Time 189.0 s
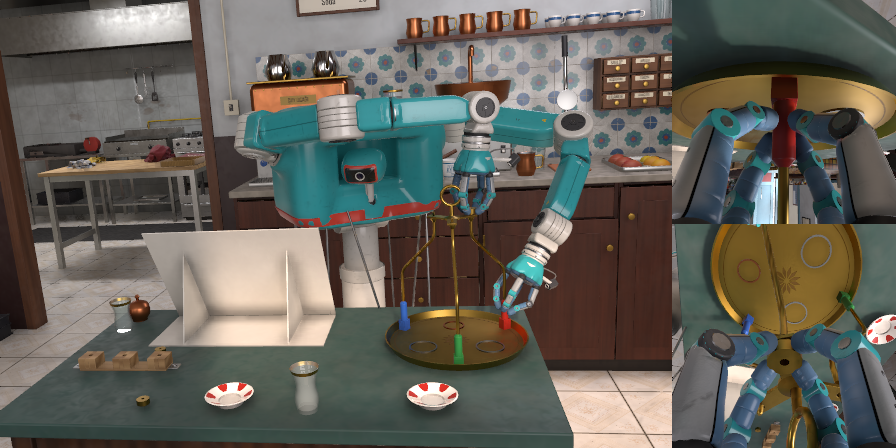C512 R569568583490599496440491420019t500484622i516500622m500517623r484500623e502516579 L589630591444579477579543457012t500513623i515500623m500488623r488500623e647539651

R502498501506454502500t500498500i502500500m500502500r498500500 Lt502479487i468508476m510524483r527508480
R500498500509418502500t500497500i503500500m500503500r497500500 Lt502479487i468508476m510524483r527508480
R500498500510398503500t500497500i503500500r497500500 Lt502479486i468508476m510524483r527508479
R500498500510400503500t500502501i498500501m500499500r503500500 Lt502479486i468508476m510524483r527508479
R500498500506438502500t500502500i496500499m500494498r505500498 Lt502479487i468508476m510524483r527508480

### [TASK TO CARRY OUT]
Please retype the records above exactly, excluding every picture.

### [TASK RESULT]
Time 189.0 s
C512 R569568583490599496440491420019t500484622i516500622m500517623r484500623e502516579 L589630591444579477579543457012t500513623i515500623m500488623r488500623e647539651

R502498501506454502500t500498500i502500500m500502500r498500500 Lt502479487i468508476m510524483r527508480
R500498500509418502500t500497500i503500500m500503500r497500500 Lt502479487i468508476m510524483r527508480
R500498500510398503500t500497500i503500500r497500500 Lt502479486i468508476m510524483r527508479
R500498500510400503500t500502501i498500501m500499500r503500500 Lt502479486i468508476m510524483r527508479
R500498500506438502500t500502500i496500499m500494498r505500498 Lt502479487i468508476m510524483r527508480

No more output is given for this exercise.